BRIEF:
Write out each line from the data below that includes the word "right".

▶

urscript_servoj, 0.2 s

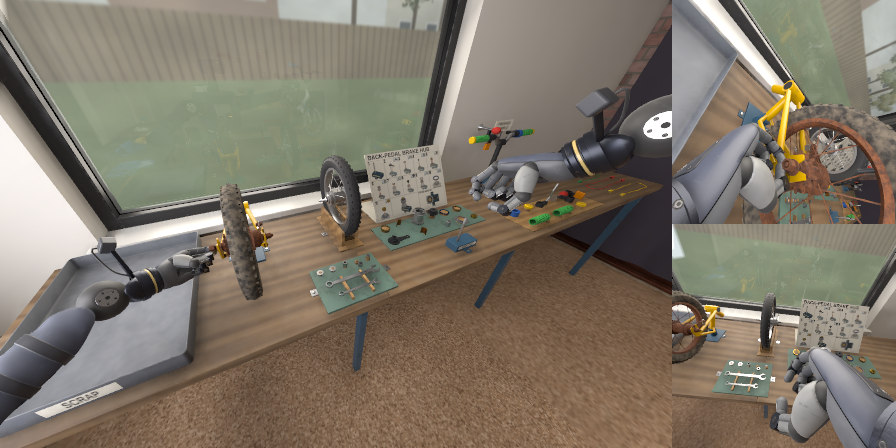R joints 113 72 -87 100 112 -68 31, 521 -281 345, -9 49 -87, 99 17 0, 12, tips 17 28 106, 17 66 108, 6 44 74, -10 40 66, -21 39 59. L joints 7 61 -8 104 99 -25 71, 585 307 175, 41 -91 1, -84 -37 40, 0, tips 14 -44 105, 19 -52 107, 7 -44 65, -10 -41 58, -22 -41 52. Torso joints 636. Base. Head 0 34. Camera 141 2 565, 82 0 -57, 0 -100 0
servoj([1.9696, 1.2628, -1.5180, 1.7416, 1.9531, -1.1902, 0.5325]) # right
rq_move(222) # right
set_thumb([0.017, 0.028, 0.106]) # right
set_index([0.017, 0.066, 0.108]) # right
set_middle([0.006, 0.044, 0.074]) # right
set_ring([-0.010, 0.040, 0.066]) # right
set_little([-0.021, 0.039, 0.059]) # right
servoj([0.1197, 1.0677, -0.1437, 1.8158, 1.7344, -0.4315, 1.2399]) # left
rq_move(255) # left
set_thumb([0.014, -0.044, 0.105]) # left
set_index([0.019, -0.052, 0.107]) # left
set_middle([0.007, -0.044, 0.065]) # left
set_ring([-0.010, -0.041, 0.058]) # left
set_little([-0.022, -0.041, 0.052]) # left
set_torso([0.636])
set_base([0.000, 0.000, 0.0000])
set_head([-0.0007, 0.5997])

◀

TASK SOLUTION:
servoj([1.9696, 1.2628, -1.5180, 1.7416, 1.9531, -1.1902, 0.5325]) # right
rq_move(222) # right
set_thumb([0.017, 0.028, 0.106]) # right
set_index([0.017, 0.066, 0.108]) # right
set_middle([0.006, 0.044, 0.074]) # right
set_ring([-0.010, 0.040, 0.066]) # right
set_little([-0.021, 0.039, 0.059]) # right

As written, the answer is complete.